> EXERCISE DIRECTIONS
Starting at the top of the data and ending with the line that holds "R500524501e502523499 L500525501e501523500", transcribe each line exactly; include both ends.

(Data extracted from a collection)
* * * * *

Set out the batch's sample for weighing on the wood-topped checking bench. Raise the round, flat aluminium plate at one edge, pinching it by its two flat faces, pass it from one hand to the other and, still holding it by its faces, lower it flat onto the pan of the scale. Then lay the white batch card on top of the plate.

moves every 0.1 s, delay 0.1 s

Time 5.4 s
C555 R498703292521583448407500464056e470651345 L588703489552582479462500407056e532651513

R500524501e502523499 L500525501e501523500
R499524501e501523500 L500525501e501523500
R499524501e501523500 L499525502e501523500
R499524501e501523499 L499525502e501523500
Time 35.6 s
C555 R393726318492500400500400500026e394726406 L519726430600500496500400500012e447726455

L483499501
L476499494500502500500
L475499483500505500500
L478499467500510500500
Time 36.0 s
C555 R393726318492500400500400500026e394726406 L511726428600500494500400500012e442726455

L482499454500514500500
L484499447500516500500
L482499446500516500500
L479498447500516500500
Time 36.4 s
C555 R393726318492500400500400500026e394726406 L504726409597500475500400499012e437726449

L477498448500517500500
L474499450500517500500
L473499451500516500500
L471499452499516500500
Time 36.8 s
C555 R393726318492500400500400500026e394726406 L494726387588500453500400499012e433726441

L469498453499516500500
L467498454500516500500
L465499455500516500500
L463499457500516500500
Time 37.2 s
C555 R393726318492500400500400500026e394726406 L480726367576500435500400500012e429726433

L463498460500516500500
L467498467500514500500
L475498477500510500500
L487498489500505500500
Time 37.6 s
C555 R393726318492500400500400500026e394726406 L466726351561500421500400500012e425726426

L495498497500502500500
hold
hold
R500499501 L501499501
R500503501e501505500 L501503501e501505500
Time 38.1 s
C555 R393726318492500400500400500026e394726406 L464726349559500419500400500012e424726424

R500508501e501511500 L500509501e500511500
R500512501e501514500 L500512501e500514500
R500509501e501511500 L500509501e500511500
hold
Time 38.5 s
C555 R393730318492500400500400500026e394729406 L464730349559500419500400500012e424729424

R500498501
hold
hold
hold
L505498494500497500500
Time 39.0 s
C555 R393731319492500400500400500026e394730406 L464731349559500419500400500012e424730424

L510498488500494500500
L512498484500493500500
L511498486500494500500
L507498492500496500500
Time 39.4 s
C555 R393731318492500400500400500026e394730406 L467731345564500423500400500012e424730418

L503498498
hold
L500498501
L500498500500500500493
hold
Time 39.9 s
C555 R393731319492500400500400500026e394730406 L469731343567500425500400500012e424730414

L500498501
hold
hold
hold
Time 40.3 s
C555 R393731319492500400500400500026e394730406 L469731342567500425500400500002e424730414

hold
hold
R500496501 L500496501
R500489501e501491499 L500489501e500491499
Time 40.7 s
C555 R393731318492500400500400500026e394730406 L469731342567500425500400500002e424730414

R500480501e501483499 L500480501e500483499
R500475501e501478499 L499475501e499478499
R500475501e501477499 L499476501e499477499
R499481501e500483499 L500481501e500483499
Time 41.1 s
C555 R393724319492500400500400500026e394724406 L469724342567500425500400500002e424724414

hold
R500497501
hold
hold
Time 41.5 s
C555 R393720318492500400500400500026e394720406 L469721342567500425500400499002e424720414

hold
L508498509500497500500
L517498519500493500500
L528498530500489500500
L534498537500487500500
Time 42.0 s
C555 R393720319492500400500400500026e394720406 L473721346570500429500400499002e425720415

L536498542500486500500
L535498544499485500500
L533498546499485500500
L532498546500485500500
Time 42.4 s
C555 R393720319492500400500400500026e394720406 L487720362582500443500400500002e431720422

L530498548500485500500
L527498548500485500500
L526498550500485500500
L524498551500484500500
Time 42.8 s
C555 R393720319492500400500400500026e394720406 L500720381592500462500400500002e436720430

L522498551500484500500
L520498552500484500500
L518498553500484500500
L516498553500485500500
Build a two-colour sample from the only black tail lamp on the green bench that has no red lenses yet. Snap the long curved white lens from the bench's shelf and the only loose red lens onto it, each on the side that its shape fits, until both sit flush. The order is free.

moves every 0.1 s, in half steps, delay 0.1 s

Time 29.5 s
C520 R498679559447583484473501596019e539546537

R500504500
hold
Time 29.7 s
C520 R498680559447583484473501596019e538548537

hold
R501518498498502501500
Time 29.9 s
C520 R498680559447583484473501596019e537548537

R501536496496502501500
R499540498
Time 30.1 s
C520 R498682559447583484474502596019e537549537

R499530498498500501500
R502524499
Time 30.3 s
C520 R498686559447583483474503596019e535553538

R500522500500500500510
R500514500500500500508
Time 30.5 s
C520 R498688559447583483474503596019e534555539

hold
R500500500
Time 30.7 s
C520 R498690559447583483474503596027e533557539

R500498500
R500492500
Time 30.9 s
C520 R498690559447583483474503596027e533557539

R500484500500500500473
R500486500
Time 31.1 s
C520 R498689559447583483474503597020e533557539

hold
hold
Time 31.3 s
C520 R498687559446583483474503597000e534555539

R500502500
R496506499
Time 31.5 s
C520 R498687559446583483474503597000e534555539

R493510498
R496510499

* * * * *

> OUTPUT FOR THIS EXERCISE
Set out the batch's sample for weighing on the wood-topped checking bench. Raise the round, flat aluminium plate at one edge, pinching it by its two flat faces, pass it from one hand to the other and, still holding it by its faces, lower it flat onto the pan of the scale. Then lay the white batch card on top of the plate.

moves every 0.1 s, delay 0.1 s

Time 5.4 s
C555 R498703292521583448407500464056e470651345 L588703489552582479462500407056e532651513

R500524501e502523499 L500525501e501523500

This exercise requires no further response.